Comment les géologues « voient » les réservoirs de pétrole et de gaz à des milliers de mètres sous la surface de la Terre ? Leur principal « œil magique » est la technologie d'exploitation forestière. Si le forage revient à injecter la terre, la diagraphie revient à insérer une série de capteurs dans le « trou de l'aiguille » pour effectuer un « scanner » complet de la formation.
Cependant, le résultat brut-les courbes colorées et ondulantes-n'est pas la réponse finale. Ce ne sont que des données de réponse physique, un peu comme les images en noir et blanc-et-d'un scanner tomodensitométrique d'un hôpital, qui n'ont aucun sens sans le diagnostic d'un médecin.
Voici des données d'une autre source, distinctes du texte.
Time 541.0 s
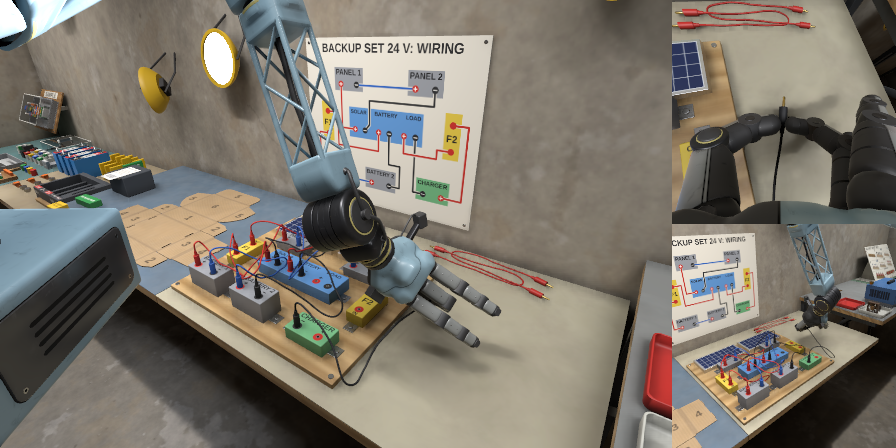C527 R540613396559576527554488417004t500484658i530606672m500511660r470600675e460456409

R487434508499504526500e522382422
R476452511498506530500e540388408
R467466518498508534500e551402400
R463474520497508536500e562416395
Traduire ces courbes en langage géologique intuitif (identifier les grès, mesurer la porosité, déterminer la teneur en fluide) nécessite une étape critique :interprétation du journal. Il s’agit d’un processus de « décodage » intégrant la physique, la géologie et l’informatique.
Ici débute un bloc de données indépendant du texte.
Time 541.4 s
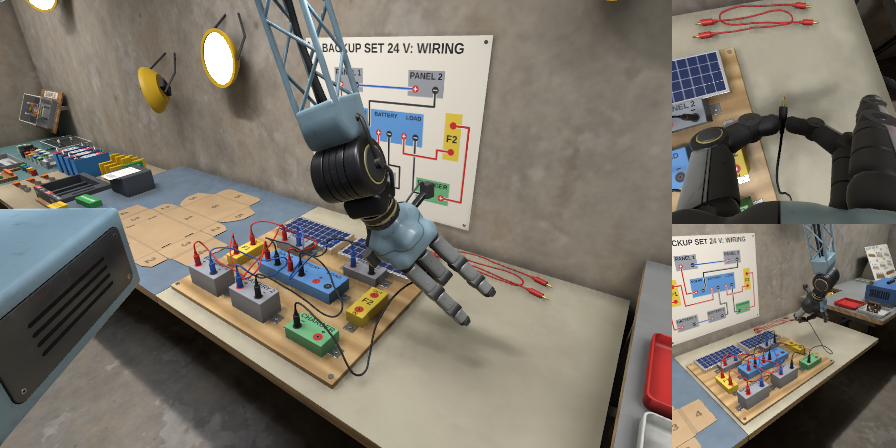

Cet article parcourt systématiquement la « chaîne de montage standard » de l'interprétation conventionnelle des journaux, révélant comment les informations souterraines sont décodées étape par étape.
Qu'est-ce que « l'exploitation forestière conventionnelle » ?
Il s'agit du « package de base » de combinaisons de courbes de base exécutées sur presque tous les puits. Il est rentable-et largement applicable, constituant la base de toute interprétation.
- Rayon Gamma (GR) :Mesure la radioactivité naturelle. Les schistes ont un GR élevé ; les grès/carbonates propres ont un faible GR. Il s'agit du principal outil permettant de distinguer les schistes des roches réservoirs potentielles.
- Potentiel Spontané (SP) :Mesure les différences de potentiel électrique. Dans les grès perméables, il présente une nette déviation (anomalie), aidant à identifier les zones perméables et à estimer la salinité de l'eau de formation.
- Résistivité:Lecourbe centrale. Le framework Rock n'est pas-conducteur ; la conductivité provient de l'eau saline dans les pores. Les roches avec de l'eau à haute salinité-ont une très faible résistivité ; spectacle de roches remplies de pétrole/gaz (isolants)très haute résistivité. C'est la clé pour distinguer les zones d'hydrocarbures des zones d'eau.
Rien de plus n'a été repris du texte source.